Por Pepe Eliaschev
Cuando se trata de interpretar el subtexto de lo que viene sucediendo -sobre todo en términos de civilización y convivencia- en materia política- uno no puede menos que advertir que los resultados que se consiguieron la semana pasada en la Cámara de Diputados para la elección de las nuevas autoridades, más allá de la poco atractiva aritmética partidaria, indican un curso de acontecimientos que consolida rasgos ominosos y poco estimulantes para el corto y mediano plazo de la Argentina.
Hablo de la dificultad enorme que sigue viviendo la Argentina para poder admitir con naturalidad en la vida cotidiana una cultura del diálogo, de la convivencia y de la búsqueda de comunes denominadores. Este último concepto, lo que llamamos comunes denominadores, es en esencia lo que rechaza y cuestiona en bloque el oficialismo que gobierna hace largos seis años y medio a la República Argentina.
La existencia de comunes denominadores no es otra cosa que la inteligencia práctica que presupone advertir que, en cierto tipo de situaciones, las diferentes fuerzas que protagonizan el debate político pueden acordar, reduciendo sus expectativas, cuestiones que permitan avanzar con mayor consenso. La noción de consenso no solamente es ajena al pensamiento del oficialismo, sino que éste la recusa, la cuestiona, la combate, como si fuera el epicentro de su enemigo principal.
No cree el oficialismo kirchnerista que la búsqueda de comunes denominadores sirva para gobernar un país. Antes bien, remedando -por ahora de manera pacífica- las enseñanzas del vanguardismo revolucionario de los años ’70, asumen la conducción del país con un criterio foquista. Consideran que, aún siendo minoría, un grupo que tiene la capacidad de actuar, la decisión suficiente, el liderazgo y la voluntad subjetiva, puede producir cambios al margen de que no tenga el consenso ciudadano.
Si bien es verdad que, hasta cierto, punto resulta inapropiado comparar las técnicas revolucionarias en épocas de confrontación violenta, con la gestión de un Estado de un país en épocas relativamente más pacíficas, también es cierto que el oficialismo no puede con su genio.
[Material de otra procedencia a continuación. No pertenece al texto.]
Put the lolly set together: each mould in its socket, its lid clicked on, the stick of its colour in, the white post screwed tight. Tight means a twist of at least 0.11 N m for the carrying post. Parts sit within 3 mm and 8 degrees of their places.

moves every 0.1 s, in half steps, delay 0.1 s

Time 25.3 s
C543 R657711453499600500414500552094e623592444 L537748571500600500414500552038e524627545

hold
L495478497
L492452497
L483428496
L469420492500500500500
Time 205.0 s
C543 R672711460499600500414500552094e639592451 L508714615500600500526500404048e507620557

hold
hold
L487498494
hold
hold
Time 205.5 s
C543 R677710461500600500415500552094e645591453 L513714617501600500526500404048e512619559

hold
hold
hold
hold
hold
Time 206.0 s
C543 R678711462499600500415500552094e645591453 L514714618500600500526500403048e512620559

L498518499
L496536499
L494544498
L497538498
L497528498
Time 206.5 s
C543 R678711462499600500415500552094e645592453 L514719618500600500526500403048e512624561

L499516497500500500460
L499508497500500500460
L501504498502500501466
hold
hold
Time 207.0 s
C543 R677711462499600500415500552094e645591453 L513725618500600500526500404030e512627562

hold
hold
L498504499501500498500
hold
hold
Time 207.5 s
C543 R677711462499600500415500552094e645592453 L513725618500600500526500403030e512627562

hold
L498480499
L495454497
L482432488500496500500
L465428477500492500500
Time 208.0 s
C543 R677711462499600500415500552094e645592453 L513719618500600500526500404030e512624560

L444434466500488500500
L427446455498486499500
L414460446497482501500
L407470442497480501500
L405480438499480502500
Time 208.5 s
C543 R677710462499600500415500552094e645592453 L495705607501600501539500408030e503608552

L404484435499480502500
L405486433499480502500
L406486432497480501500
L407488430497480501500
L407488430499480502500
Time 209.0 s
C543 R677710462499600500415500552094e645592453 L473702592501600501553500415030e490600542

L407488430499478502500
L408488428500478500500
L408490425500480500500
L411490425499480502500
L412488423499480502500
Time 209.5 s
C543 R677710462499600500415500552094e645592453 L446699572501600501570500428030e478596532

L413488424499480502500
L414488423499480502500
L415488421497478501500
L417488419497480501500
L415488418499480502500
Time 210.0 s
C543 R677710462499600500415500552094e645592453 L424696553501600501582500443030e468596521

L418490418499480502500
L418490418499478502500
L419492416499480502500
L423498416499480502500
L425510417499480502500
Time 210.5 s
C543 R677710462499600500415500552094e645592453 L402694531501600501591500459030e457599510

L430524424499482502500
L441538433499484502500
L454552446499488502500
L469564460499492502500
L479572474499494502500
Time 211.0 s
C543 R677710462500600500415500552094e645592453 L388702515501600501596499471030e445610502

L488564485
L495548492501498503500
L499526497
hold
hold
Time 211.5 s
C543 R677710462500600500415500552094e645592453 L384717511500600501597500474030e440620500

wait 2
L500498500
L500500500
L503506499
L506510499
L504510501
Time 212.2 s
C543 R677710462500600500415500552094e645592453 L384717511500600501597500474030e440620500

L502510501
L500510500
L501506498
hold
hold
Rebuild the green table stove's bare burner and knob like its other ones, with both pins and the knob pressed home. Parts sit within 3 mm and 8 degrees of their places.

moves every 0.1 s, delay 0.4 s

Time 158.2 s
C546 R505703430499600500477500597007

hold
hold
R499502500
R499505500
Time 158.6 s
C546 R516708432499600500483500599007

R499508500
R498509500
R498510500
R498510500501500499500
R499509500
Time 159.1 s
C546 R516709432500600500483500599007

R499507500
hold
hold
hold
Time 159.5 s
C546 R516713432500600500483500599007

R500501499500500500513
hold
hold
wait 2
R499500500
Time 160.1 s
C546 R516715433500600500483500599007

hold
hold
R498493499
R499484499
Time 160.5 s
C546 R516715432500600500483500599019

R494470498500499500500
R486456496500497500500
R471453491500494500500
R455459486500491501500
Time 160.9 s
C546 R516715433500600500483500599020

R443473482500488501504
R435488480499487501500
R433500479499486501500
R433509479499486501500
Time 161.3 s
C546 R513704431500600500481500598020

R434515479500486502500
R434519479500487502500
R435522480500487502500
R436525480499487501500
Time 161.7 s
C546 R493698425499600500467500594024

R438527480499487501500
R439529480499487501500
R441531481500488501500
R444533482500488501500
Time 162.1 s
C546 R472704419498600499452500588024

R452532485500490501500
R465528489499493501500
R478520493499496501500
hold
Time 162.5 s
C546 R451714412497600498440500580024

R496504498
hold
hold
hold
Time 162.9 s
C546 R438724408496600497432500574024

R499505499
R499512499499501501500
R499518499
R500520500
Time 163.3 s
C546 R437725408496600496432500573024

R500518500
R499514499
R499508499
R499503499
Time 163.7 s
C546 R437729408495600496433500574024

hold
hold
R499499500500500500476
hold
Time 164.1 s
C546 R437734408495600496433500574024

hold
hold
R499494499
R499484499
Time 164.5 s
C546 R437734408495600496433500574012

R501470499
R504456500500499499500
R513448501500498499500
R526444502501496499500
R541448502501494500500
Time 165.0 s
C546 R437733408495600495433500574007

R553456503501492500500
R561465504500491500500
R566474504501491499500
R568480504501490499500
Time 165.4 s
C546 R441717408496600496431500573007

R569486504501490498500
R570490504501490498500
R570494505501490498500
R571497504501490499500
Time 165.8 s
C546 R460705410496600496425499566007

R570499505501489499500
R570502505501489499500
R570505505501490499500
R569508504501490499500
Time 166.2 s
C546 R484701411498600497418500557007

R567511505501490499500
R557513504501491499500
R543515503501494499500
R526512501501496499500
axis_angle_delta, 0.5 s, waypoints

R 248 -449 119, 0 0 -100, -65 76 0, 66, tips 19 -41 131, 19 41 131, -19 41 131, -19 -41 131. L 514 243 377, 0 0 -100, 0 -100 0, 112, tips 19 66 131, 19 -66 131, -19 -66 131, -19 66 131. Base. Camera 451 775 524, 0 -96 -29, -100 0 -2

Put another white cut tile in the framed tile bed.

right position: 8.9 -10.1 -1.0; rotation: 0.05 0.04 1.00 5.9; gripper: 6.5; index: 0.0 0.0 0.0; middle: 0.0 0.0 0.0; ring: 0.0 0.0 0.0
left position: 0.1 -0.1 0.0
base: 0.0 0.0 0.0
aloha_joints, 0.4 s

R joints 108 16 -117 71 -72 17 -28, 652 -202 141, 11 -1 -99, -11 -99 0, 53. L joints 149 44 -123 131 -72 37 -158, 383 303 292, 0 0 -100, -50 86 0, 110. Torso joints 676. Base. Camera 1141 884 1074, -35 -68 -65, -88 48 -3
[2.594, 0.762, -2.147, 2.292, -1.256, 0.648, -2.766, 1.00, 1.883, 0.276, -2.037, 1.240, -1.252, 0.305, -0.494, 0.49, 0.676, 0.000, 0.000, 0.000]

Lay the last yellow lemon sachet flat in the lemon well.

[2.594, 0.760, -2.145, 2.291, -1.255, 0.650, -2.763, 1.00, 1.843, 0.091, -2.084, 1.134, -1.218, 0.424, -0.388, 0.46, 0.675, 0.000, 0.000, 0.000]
El kirchnerismo no puede evitar que su derrotero político e ideológico esté atravesado por esa concepción foquista, según la cual la gente se equivoca, y esta “equivocación” no debe ser un obstáculo para que una conducción firme -un “foco” político e ideológico- conduzca los destinos del país, hasta que de alguna manera la mayoría tome conciencia, se “des-enajene”, y apoye lo actuado por la conducción.
El foquismo kirchnerista que acaba de ser circunstancialmente –y sólo circunstancialmente- derrotado en la Cámara de Diputados, viene de una derrota electoral notable el 28 de junio. Sin embargo, no actúa el Gobierno Nacional con la conciencia de ser minoritario. Actúa con la convicción de que la retención de las palancas del poder, alcanza y sobra para seguir dirigiendo a la República como si estuviera siendo apoyado por la mayoría.
Tengo para mí que acá está la clave, el episodio estratégico central en torno de la cual tenemos que polemizar y organizar una nueva manera de vivir en la Argentina desde 2010.
El Gobierno tiene plena legalidad para seguir ejerciendo el cargo para el que recibió un mandato y, desde luego, tiene la legitimidad que le da la elección presidencial de 2007. Pero no puede presumir que la legitimidad de 2007 es irrevocable y eterna, en tanto y en cuanto persista el matrimonio presidencial en la convicción de que puede gobernar en contra de las decisiones, la voluntad o la resistencia de la abrumadora mayoría de la ciudadanía.
Por eso, me parece que más allá de la anécdota, y de la circunstancia pequeña de las decisiones en la Cámara de Diputados -toda vez que ya se han aprobado leyes que habrán de pesar gravemente sobre el destino del país en los próximos años-, la lección que dejan los acontecimientos es que la Argentina tendrá que discutir una nueva forma de autogobernarse, no sólo rescatando y recuperando un federalismo pulverizado por la acción del Poder Ejecutivo, sino fundamentalmente reestructurando la institucionalidad del país sobre la base de la búsqueda de denominadores comunes, algo en lo cual la oposición tendrá que hacer un aporte sustancial.
Lo que estamos viendo es, en definitiva, la rispidez, la fricción, el enfrentamiento entre dos maneras de concebir la cosa pública. La que esgrime el Gobierno no puede ser denominada de otra manera que la concepción de una minoría iluminada, convencida de que en algún punto las grandes masas habrán de darse cuenta. ¿Y si no se dan cuenta?